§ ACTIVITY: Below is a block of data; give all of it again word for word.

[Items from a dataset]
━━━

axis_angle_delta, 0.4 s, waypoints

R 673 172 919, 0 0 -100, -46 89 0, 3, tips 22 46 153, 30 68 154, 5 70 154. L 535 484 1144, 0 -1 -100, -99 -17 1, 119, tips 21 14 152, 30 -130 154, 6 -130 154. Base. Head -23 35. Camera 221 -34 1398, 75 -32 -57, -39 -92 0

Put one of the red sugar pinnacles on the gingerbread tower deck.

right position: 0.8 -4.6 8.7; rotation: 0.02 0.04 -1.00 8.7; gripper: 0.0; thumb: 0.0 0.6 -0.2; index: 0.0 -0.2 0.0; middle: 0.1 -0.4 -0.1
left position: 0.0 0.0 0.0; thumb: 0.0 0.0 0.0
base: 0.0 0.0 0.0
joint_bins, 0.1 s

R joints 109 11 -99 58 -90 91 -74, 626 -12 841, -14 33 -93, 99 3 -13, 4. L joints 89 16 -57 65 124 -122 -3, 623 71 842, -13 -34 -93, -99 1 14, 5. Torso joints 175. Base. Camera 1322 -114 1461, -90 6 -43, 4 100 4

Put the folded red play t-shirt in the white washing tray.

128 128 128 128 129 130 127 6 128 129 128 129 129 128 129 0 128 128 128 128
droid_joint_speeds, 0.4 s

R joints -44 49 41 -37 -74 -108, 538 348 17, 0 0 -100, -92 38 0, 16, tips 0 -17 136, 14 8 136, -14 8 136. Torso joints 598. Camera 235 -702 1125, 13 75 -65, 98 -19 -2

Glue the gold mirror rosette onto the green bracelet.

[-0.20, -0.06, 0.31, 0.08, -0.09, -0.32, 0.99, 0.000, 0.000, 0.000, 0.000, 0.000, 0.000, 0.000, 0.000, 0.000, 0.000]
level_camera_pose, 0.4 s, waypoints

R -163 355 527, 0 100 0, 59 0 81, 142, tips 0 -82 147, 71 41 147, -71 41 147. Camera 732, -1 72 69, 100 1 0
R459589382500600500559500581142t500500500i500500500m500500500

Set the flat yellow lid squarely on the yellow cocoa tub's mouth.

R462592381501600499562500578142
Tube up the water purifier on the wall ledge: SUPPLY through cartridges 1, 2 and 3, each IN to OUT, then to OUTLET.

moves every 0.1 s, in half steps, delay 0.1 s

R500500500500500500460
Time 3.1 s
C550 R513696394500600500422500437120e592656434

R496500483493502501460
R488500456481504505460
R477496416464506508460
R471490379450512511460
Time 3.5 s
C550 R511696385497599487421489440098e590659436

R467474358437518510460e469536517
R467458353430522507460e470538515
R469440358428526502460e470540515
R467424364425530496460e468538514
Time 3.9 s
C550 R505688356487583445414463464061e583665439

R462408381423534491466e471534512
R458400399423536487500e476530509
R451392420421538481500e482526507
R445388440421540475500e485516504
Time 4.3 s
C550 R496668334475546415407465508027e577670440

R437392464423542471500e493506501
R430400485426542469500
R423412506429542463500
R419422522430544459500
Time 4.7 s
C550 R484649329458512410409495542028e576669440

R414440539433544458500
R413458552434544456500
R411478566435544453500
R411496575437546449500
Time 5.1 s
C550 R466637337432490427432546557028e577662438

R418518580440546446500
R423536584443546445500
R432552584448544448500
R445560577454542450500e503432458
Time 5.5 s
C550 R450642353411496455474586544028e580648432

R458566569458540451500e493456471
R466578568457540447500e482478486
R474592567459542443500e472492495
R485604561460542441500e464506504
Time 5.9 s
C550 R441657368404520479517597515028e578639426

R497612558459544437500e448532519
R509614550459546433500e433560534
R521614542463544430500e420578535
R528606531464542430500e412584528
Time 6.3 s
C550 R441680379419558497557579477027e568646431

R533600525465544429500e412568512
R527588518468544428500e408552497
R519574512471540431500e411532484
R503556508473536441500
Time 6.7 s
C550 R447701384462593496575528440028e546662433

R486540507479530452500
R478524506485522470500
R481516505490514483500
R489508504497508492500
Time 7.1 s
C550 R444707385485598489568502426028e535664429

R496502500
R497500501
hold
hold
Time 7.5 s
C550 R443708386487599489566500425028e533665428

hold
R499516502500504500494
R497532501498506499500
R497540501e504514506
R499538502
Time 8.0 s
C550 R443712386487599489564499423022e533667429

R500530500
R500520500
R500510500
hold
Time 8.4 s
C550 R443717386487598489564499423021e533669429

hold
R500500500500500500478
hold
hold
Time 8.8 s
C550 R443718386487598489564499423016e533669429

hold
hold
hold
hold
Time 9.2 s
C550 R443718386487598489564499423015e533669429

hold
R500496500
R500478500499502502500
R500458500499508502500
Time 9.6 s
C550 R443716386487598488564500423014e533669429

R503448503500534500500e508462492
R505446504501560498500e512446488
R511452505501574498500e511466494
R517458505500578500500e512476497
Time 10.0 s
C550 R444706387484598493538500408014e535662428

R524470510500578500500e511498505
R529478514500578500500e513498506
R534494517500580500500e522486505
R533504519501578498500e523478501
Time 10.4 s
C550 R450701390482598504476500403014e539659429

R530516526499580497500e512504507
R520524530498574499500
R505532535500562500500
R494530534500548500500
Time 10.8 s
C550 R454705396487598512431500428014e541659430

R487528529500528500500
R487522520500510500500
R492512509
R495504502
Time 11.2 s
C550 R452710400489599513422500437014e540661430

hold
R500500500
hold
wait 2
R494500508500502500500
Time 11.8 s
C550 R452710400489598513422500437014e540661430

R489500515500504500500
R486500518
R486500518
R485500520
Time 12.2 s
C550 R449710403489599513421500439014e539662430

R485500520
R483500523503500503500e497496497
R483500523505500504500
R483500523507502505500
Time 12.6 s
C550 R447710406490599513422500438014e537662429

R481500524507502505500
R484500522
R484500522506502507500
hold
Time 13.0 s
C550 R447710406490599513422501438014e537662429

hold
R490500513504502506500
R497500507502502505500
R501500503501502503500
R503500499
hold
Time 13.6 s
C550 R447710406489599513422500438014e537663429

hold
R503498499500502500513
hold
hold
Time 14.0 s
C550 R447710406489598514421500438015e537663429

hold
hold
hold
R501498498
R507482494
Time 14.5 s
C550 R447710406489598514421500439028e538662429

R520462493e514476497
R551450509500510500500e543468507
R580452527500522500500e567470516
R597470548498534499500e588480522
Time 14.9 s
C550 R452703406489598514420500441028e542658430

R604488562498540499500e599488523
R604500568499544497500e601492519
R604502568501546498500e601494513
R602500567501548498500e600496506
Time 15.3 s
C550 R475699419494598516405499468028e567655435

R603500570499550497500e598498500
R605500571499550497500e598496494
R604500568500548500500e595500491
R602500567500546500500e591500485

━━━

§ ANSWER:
axis_angle_delta, 0.4 s, waypoints

R 673 172 919, 0 0 -100, -46 89 0, 3, tips 22 46 153, 30 68 154, 5 70 154. L 535 484 1144, 0 -1 -100, -99 -17 1, 119, tips 21 14 152, 30 -130 154, 6 -130 154. Base. Head -23 35. Camera 221 -34 1398, 75 -32 -57, -39 -92 0

Put one of the red sugar pinnacles on the gingerbread tower deck.

right position: 0.8 -4.6 8.7; rotation: 0.02 0.04 -1.00 8.7; gripper: 0.0; thumb: 0.0 0.6 -0.2; index: 0.0 -0.2 0.0; middle: 0.1 -0.4 -0.1
left position: 0.0 0.0 0.0; thumb: 0.0 0.0 0.0
base: 0.0 0.0 0.0
joint_bins, 0.1 s

R joints 109 11 -99 58 -90 91 -74, 626 -12 841, -14 33 -93, 99 3 -13, 4. L joints 89 16 -57 65 124 -122 -3, 623 71 842, -13 -34 -93, -99 1 14, 5. Torso joints 175. Base. Camera 1322 -114 1461, -90 6 -43, 4 100 4

Put the folded red play t-shirt in the white washing tray.

128 128 128 128 129 130 127 6 128 129 128 129 129 128 129 0 128 128 128 128
droid_joint_speeds, 0.4 s

R joints -44 49 41 -37 -74 -108, 538 348 17, 0 0 -100, -92 38 0, 16, tips 0 -17 136, 14 8 136, -14 8 136. Torso joints 598. Camera 235 -702 1125, 13 75 -65, 98 -19 -2

Glue the gold mirror rosette onto the green bracelet.

[-0.20, -0.06, 0.31, 0.08, -0.09, -0.32, 0.99, 0.000, 0.000, 0.000, 0.000, 0.000, 0.000, 0.000, 0.000, 0.000, 0.000]
level_camera_pose, 0.4 s, waypoints

R -163 355 527, 0 100 0, 59 0 81, 142, tips 0 -82 147, 71 41 147, -71 41 147. Camera 732, -1 72 69, 100 1 0
R459589382500600500559500581142t500500500i500500500m500500500

Set the flat yellow lid squarely on the yellow cocoa tub's mouth.

R462592381501600499562500578142
Tube up the water purifier on the wall ledge: SUPPLY through cartridges 1, 2 and 3, each IN to OUT, then to OUTLET.

moves every 0.1 s, in half steps, delay 0.1 s

R500500500500500500460
Time 3.1 s
C550 R513696394500600500422500437120e592656434

R496500483493502501460
R488500456481504505460
R477496416464506508460
R471490379450512511460
Time 3.5 s
C550 R511696385497599487421489440098e590659436

R467474358437518510460e469536517
R467458353430522507460e470538515
R469440358428526502460e470540515
R467424364425530496460e468538514
Time 3.9 s
C550 R505688356487583445414463464061e583665439

R462408381423534491466e471534512
R458400399423536487500e476530509
R451392420421538481500e482526507
R445388440421540475500e485516504
Time 4.3 s
C550 R496668334475546415407465508027e577670440

R437392464423542471500e493506501
R430400485426542469500
R423412506429542463500
R419422522430544459500
Time 4.7 s
C550 R484649329458512410409495542028e576669440

R414440539433544458500
R413458552434544456500
R411478566435544453500
R411496575437546449500
Time 5.1 s
C550 R466637337432490427432546557028e577662438

R418518580440546446500
R423536584443546445500
R432552584448544448500
R445560577454542450500e503432458
Time 5.5 s
C550 R450642353411496455474586544028e580648432

R458566569458540451500e493456471
R466578568457540447500e482478486
R474592567459542443500e472492495
R485604561460542441500e464506504
Time 5.9 s
C550 R441657368404520479517597515028e578639426

R497612558459544437500e448532519
R509614550459546433500e433560534
R521614542463544430500e420578535
R528606531464542430500e412584528
Time 6.3 s
C550 R441680379419558497557579477027e568646431

R533600525465544429500e412568512
R527588518468544428500e408552497
R519574512471540431500e411532484
R503556508473536441500
Time 6.7 s
C550 R447701384462593496575528440028e546662433

R486540507479530452500
R478524506485522470500
R481516505490514483500
R489508504497508492500
Time 7.1 s
C550 R444707385485598489568502426028e535664429

R496502500
R497500501
hold
hold
Time 7.5 s
C550 R443708386487599489566500425028e533665428

hold
R499516502500504500494
R497532501498506499500
R497540501e504514506
R499538502
Time 8.0 s
C550 R443712386487599489564499423022e533667429

R500530500
R500520500
R500510500
hold
Time 8.4 s
C550 R443717386487598489564499423021e533669429

hold
R500500500500500500478
hold
hold
Time 8.8 s
C550 R443718386487598489564499423016e533669429

hold
hold
hold
hold
Time 9.2 s
C550 R443718386487598489564499423015e533669429

hold
R500496500
R500478500499502502500
R500458500499508502500
Time 9.6 s
C550 R443716386487598488564500423014e533669429

R503448503500534500500e508462492
R505446504501560498500e512446488
R511452505501574498500e511466494
R517458505500578500500e512476497
Time 10.0 s
C550 R444706387484598493538500408014e535662428

R524470510500578500500e511498505
R529478514500578500500e513498506
R534494517500580500500e522486505
R533504519501578498500e523478501
Time 10.4 s
C550 R450701390482598504476500403014e539659429

R530516526499580497500e512504507
R520524530498574499500
R505532535500562500500
R494530534500548500500
Time 10.8 s
C550 R454705396487598512431500428014e541659430

R487528529500528500500
R487522520500510500500
R492512509
R495504502
Time 11.2 s
C550 R452710400489599513422500437014e540661430

hold
R500500500
hold
wait 2
R494500508500502500500
Time 11.8 s
C550 R452710400489598513422500437014e540661430

R489500515500504500500
R486500518
R486500518
R485500520
Time 12.2 s
C550 R449710403489599513421500439014e539662430

R485500520
R483500523503500503500e497496497
R483500523505500504500
R483500523507502505500
Time 12.6 s
C550 R447710406490599513422500438014e537662429

R481500524507502505500
R484500522
R484500522506502507500
hold
Time 13.0 s
C550 R447710406490599513422501438014e537662429

hold
R490500513504502506500
R497500507502502505500
R501500503501502503500
R503500499
hold
Time 13.6 s
C550 R447710406489599513422500438014e537663429

hold
R503498499500502500513
hold
hold
Time 14.0 s
C550 R447710406489598514421500438015e537663429

hold
hold
hold
R501498498
R507482494
Time 14.5 s
C550 R447710406489598514421500439028e538662429

R520462493e514476497
R551450509500510500500e543468507
R580452527500522500500e567470516
R597470548498534499500e588480522
Time 14.9 s
C550 R452703406489598514420500441028e542658430

R604488562498540499500e599488523
R604500568499544497500e601492519
R604502568501546498500e601494513
R602500567501548498500e600496506
Time 15.3 s
C550 R475699419494598516405499468028e567655435

R603500570499550497500e598498500
R605500571499550497500e598496494
R604500568500548500500e595500491
R602500567500546500500e591500485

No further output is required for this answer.